12 February 2014

"You drive me coco-nutty" - Coconut Macaroons

You tell yourself you won't finish the bar of chocolate, or play Christmas songs before the 1st of December and you roll your eyes at the cheesy valentines cards, yet there you are mixing up some Coconut Macaroons and dreaming up the cheesiest tag lines to accompany them.

If you haven't caught the fever yet, here is another recipe to get you in the mood (ew... no not like that). It's my final attempt at getting you baking for Valentines and being pink I feel there is not much else I can do. You may have read about these over on Mollie's blog. We like to bake together when we can - we're on the same page photographing EVERYTHING.

"You drive me coco-nutty" Pink Coconut Macaroons

Makes around 24 macaroons. Feel free to halve the recipe. You could use the leftover condensed milk to make these.


1 tin of condensed milk (I used this tin which comes in at 397g)
Equivalent amounts of desicated coconut in grams (if using the above, 397g). Pop two packets of desicated coconut on your shopping list.
2 egg whites
... and some Valentines extras
1 tube of pink gel food colouring -OR- food colouring paste/drops of your choice*
Heart sprinkles


This recipe requires only 5 steps.

NUMBER 1 - Mix the condensed milk and desicated coconut in bowl 1.

NUMBER 2 - In a clean bowl whisk the egg whites until stiff peaks.

NUMBER 3 - Mix in enough pink for the desired effect.

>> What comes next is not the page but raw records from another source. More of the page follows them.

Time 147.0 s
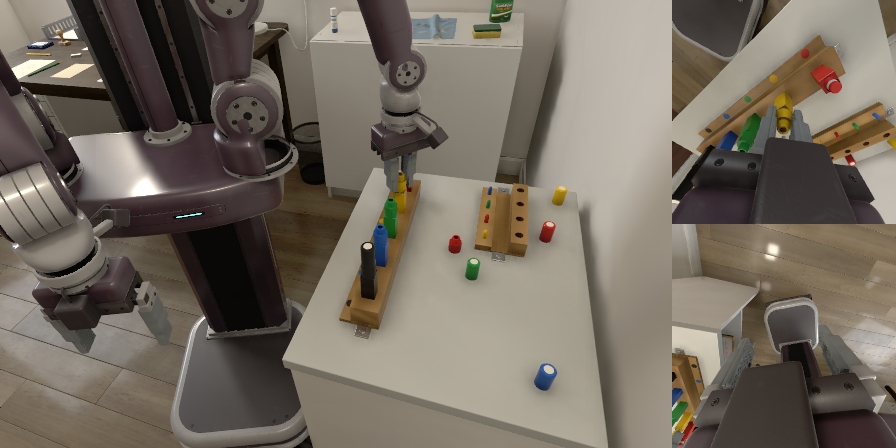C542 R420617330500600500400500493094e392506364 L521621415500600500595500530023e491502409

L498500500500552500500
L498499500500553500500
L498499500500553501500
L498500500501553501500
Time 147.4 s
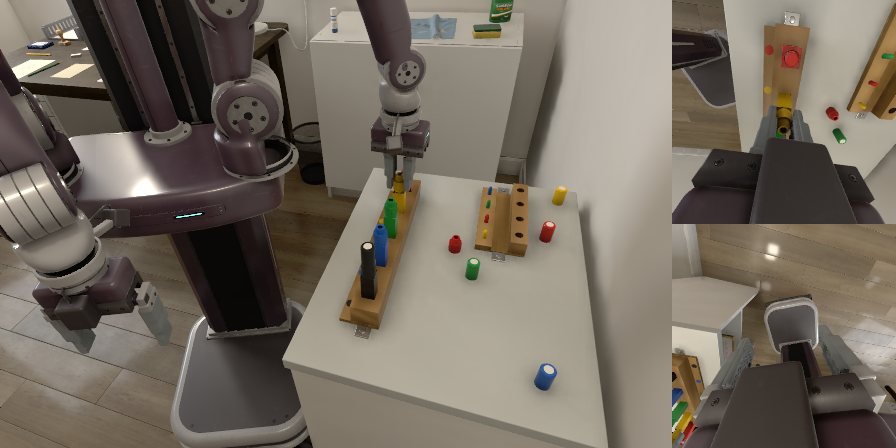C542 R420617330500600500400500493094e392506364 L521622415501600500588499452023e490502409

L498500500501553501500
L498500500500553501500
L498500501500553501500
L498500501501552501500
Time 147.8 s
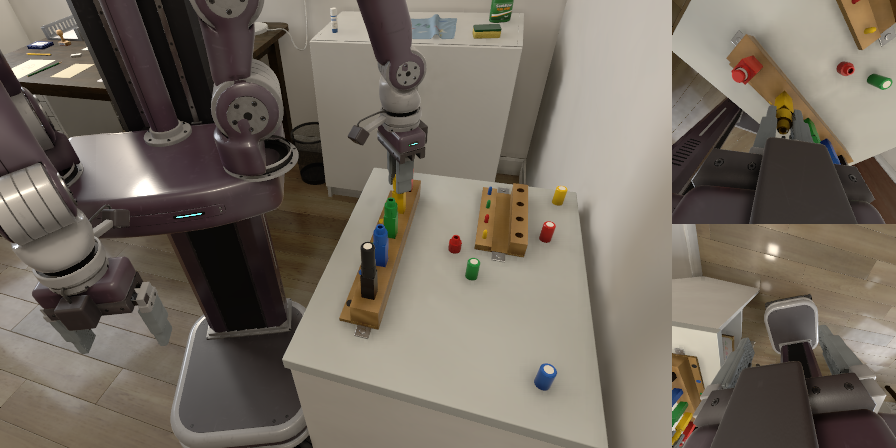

Fold the egg whites in to the coconut with a metal spoon.

NUMBER 4 - Using a two spoons, shape heaps on a non-stick baking tray.

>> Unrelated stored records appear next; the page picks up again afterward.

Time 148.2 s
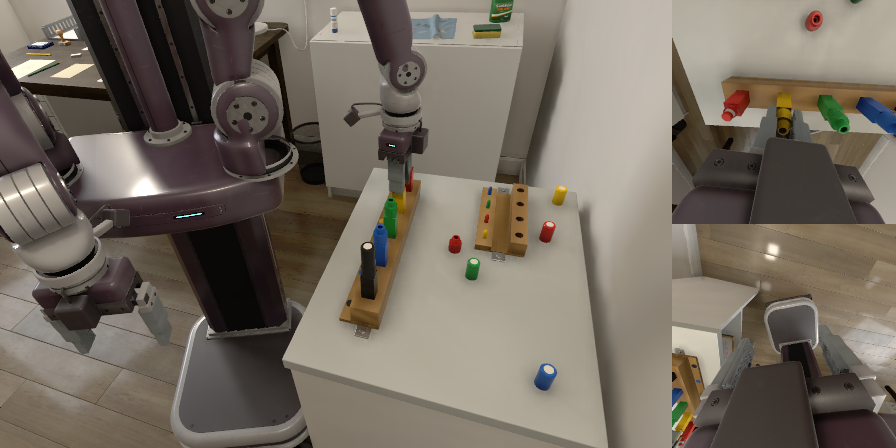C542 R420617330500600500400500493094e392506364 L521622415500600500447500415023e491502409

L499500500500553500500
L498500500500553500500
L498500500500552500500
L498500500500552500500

NUMBER 5 - Bake at 170 degrees for 15 min. Check at 5 minute intervals until the outside is golden brown.

Once cooled, store them in tin foil to retain freshness.

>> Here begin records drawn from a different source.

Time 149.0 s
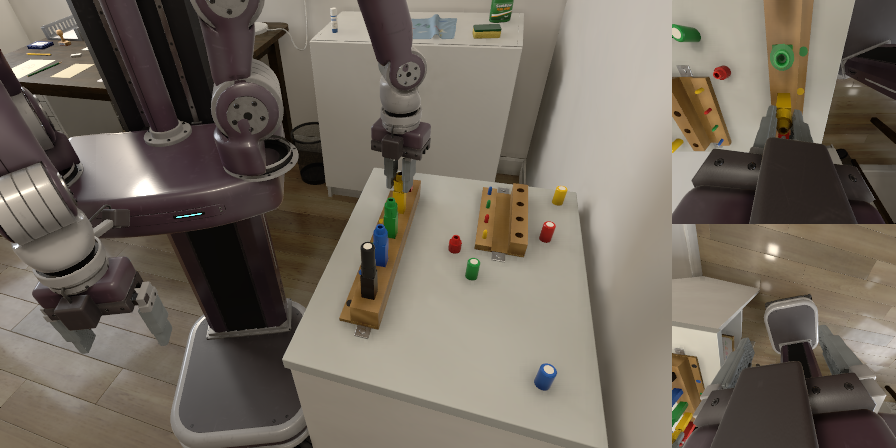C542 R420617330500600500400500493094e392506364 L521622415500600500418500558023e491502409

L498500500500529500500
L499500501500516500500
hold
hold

* This was my first time using gel food colouring. I must say I thought it was going to be a lot more concentrated colour than it was. Next time I would just stick to the liquid food coloured as I think it offers better value for money and more control over the strength of the colour. I can imagine that the gel could be ideal for icing. Has anyone tried it? I hear good thinks about the paste, so that's my next experiment.